With our environment set up and our keys safely stored, it's time to write some code!

But hold on. Before we jump into the complexities of graphs, nodes, and edges, let's take one small, crucial step. We're going to write a very simple script to make a direct call to the Gemini model.

Think of this as a sanity check. Its only job is to confirm that everything we just set up is working correctly. Can our code find the API key? Can it connect to Google's service? Can it get a response back? Let's find out.

1. The "Not-an-Agent" Script

In your project directory (langgraph-google-tutorial), create a new file named not_an_agent.py and add the following code.

not_an_agent.py
from dotenv import load_dotenv
from langchain_google_genai import ChatGoogleGenerativeAI

# Load environment variables from the .env file
load_dotenv()

# Initialize the ChatGoogleGenerativeAI client
llm = ChatGoogleGenerativeAI(model="gemini-2.0-flash")

# Invoke the model with a simple prompt
result = llm.invoke("what is the capital of India?")

# Print the content of the response
print(result.content)

2. Breaking Down the Code

This script is intentionally straightforward. Let's walk through it line by line.

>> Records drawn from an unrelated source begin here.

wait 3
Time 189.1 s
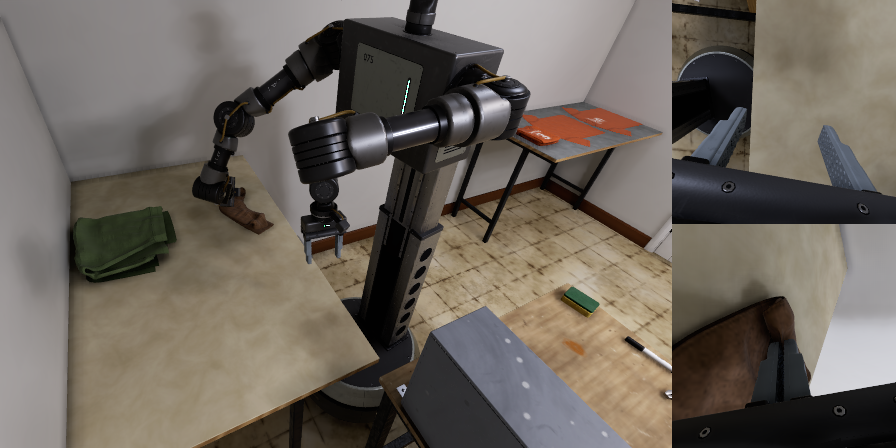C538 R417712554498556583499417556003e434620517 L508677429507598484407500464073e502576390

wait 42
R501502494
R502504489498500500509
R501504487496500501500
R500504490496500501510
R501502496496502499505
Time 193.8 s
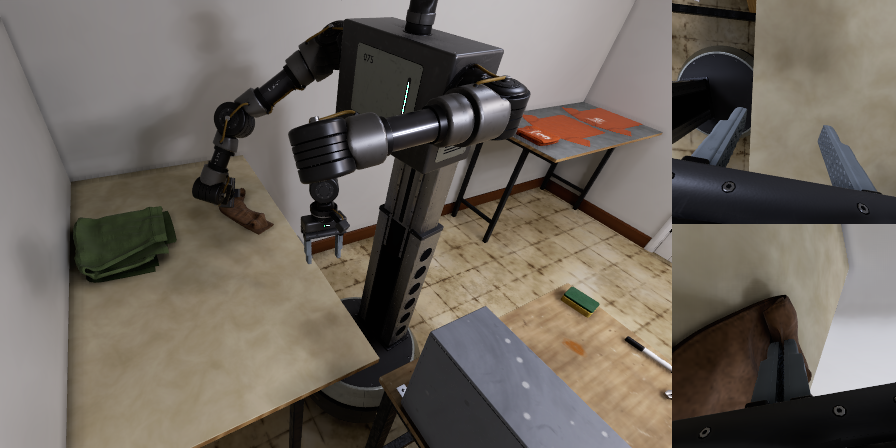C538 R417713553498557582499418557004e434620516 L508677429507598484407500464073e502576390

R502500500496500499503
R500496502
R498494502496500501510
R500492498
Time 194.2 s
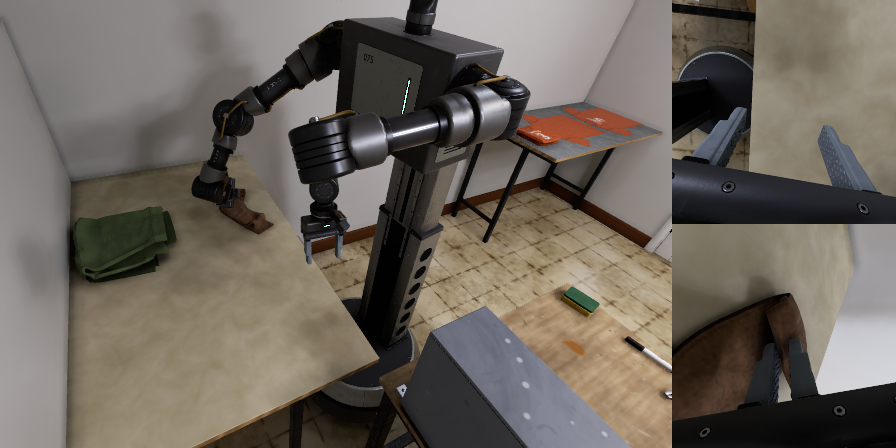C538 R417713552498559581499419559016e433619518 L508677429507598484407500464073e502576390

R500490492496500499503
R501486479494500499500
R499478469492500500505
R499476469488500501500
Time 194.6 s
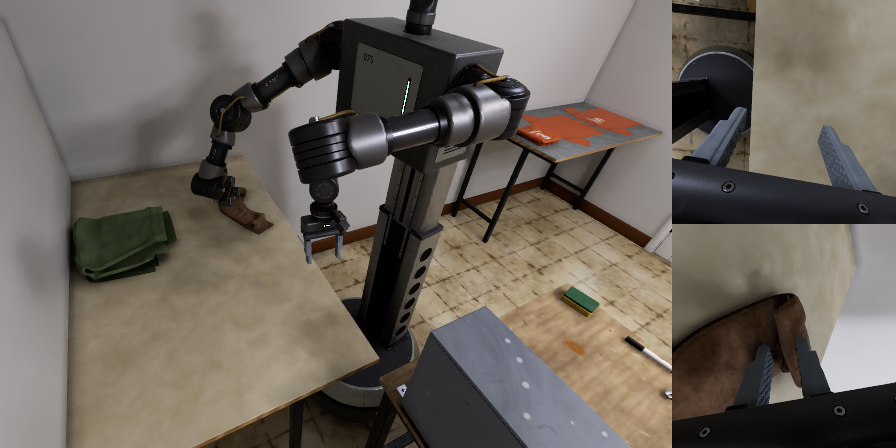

  1. from dotenv import load_dotenv: This line imports the function that knows how to find and read our .env file.
  2. from langchain_google_genai import ChatGoogleGenerativeAI: Here, we import the specific class from the LangChain library that allows us to communicate with Google's Gemini chat models.
  3. load_dotenv(): This executes the function, loading our GOOGLE_API_KEY and GOOGLE_CSE_ID into the environment so our script can use them. [ we will validating GOOGLE_CSE_ID in later sections ]
  4. llm = ChatGoogleGenerativeAI(...): This is the core of our script. We create an instance of the model client. We're telling LangChain, "Hey, get ready to talk to the gemini-2.0-flash model."
  5. result = llm.invoke(...): This is the action! The .invoke() method sends our prompt ("what is the capital of India?") directly to the Gemini API. It then waits for a response.
  6. print(result.content): The response from the model is an object. We access its main text content using .content and print it to our terminal.

3. Running the Script

Now, let's run it from our terminal. Make sure your virtual environment is still active (you should see (venv) in your prompt).

python not_an_agent.py

If everything is set up correctly, you should see a response printed to your console, something like this:

The capital of India is **New Delhi**.

Awesome! A simple request and a simple answer. This confirms our API key is valid and our local environment is ready to go.

4. What Just Happened (and Why It's Not an Agent)

So, did we just build an agent? No, not even close.

What we did was make a single, direct API call. Our program had no ability to reason, no tools to use, and no capacity to take multiple steps. It simply passed a question to the LLM and printed the answer.

This is the fundamental building block. An agent, which we'll build next, is much more sophisticated. An agent can loop, make decisions, and use tools to enrich its responses.

Here's a visual comparison:

Our Current Script

graph TD
    A[User Prompt] --> B[Gemini LLM];
    B --> C[Final Answer];

A True Agent (Coming Next)

graph TD
    A[User Question] --> B{Agent Decides};
    B -- "Need Info" --> C[Tool: Search];
    C -- "Tool Result" --> B;
    B -- "Have Enough Info" --> D[Generate Final Answer];

By successfully running this simple script, we've validated our setup and built the first block. Now we're ready for the exciting part: giving our program a brain with LangGraph.